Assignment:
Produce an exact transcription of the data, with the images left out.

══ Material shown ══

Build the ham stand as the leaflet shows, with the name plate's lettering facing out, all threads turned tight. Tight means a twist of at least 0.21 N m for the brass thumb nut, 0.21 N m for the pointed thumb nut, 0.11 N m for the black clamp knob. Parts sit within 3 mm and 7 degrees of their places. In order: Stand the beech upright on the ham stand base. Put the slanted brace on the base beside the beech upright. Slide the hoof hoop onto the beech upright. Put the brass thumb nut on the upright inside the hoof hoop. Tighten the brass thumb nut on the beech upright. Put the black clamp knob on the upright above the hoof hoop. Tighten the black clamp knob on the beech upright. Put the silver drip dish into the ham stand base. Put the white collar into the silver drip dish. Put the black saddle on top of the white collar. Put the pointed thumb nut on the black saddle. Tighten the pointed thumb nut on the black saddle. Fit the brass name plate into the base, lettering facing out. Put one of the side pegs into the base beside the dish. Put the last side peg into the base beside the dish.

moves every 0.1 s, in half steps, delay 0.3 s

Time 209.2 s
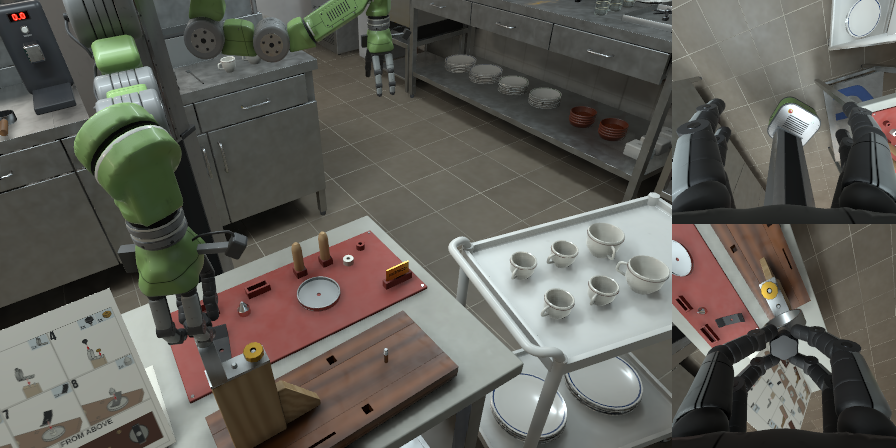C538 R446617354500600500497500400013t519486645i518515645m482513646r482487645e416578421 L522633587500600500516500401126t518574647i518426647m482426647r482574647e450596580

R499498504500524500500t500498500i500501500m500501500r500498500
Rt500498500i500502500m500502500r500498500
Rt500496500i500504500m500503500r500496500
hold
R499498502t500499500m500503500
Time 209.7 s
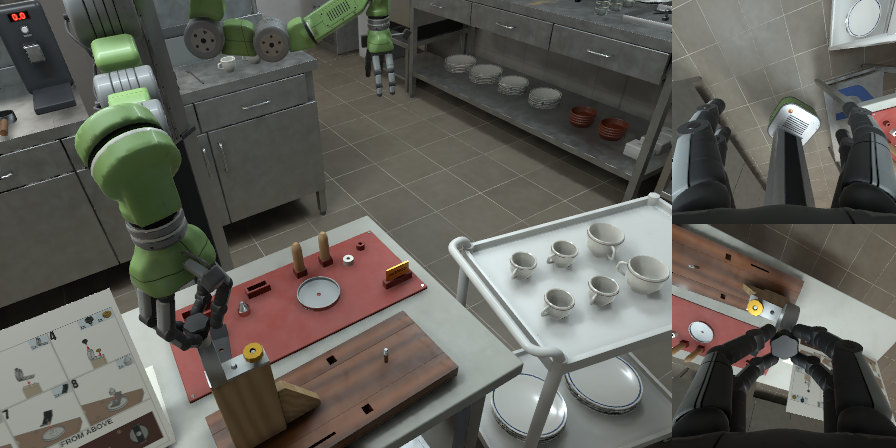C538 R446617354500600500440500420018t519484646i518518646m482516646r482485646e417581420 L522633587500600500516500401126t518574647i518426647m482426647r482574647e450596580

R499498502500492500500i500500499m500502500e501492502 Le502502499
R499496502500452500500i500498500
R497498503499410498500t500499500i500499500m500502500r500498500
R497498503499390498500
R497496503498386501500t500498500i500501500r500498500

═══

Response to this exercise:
Build the ham stand as the leaflet shows, with the name plate's lettering facing out, all threads turned tight. Tight means a twist of at least 0.21 N m for the brass thumb nut, 0.21 N m for the pointed thumb nut, 0.11 N m for the black clamp knob. Parts sit within 3 mm and 7 degrees of their places. In order: Stand the beech upright on the ham stand base. Put the slanted brace on the base beside the beech upright. Slide the hoof hoop onto the beech upright. Put the brass thumb nut on the upright inside the hoof hoop. Tighten the brass thumb nut on the beech upright. Put the black clamp knob on the upright above the hoof hoop. Tighten the black clamp knob on the beech upright. Put the silver drip dish into the ham stand base. Put the white collar into the silver drip dish. Put the black saddle on top of the white collar. Put the pointed thumb nut on the black saddle. Tighten the pointed thumb nut on the black saddle. Fit the brass name plate into the base, lettering facing out. Put one of the side pegs into the base beside the dish. Put the last side peg into the base beside the dish.

moves every 0.1 s, in half steps, delay 0.3 s

Time 209.2 s
C538 R446617354500600500497500400013t519486645i518515645m482513646r482487645e416578421 L522633587500600500516500401126t518574647i518426647m482426647r482574647e450596580

R499498504500524500500t500498500i500501500m500501500r500498500
Rt500498500i500502500m500502500r500498500
Rt500496500i500504500m500503500r500496500
hold
R499498502t500499500m500503500
Time 209.7 s
C538 R446617354500600500440500420018t519484646i518518646m482516646r482485646e417581420 L522633587500600500516500401126t518574647i518426647m482426647r482574647e450596580

R499498502500492500500i500500499m500502500e501492502 Le502502499
R499496502500452500500i500498500
R497498503499410498500t500499500i500499500m500502500r500498500
R497498503499390498500
R497496503498386501500t500498500i500501500r500498500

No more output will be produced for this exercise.